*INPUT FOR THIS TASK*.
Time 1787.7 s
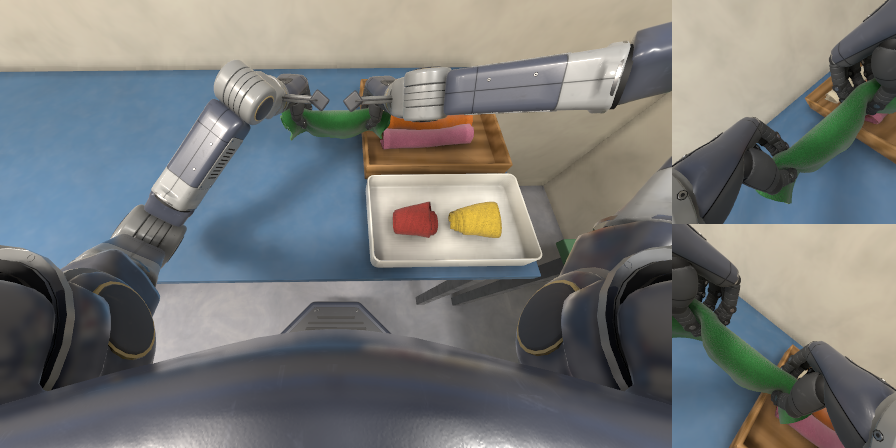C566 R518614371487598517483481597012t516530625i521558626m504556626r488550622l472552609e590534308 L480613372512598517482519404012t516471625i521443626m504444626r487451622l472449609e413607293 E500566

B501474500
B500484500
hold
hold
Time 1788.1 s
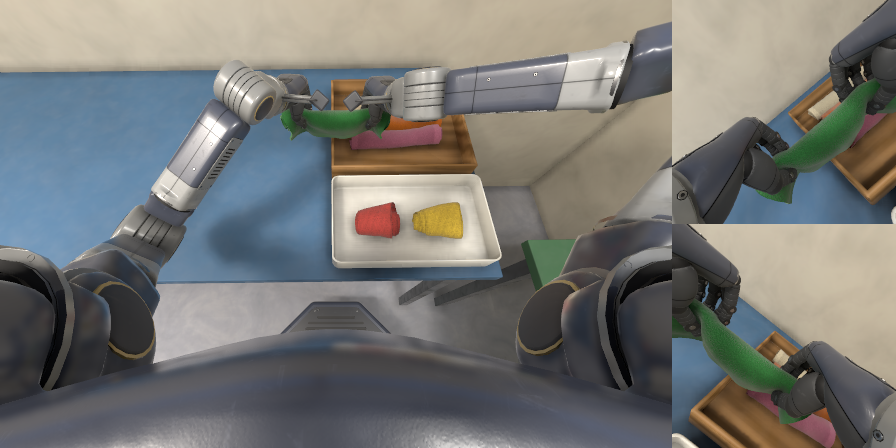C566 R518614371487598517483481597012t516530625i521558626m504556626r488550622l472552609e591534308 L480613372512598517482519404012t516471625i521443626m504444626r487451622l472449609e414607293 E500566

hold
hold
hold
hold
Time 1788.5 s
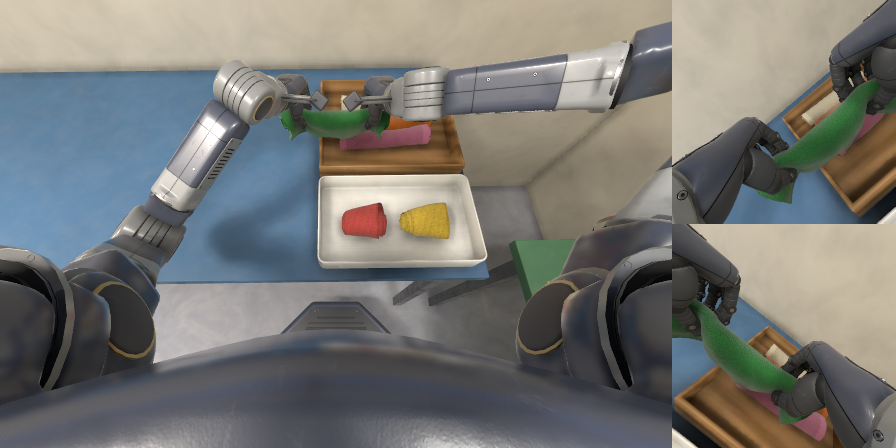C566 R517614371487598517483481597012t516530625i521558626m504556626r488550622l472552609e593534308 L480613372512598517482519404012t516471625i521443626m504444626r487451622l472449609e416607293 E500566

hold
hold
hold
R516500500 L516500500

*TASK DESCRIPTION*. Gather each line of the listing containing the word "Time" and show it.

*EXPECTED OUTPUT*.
Time 1787.7 s
Time 1788.1 s
Time 1788.5 s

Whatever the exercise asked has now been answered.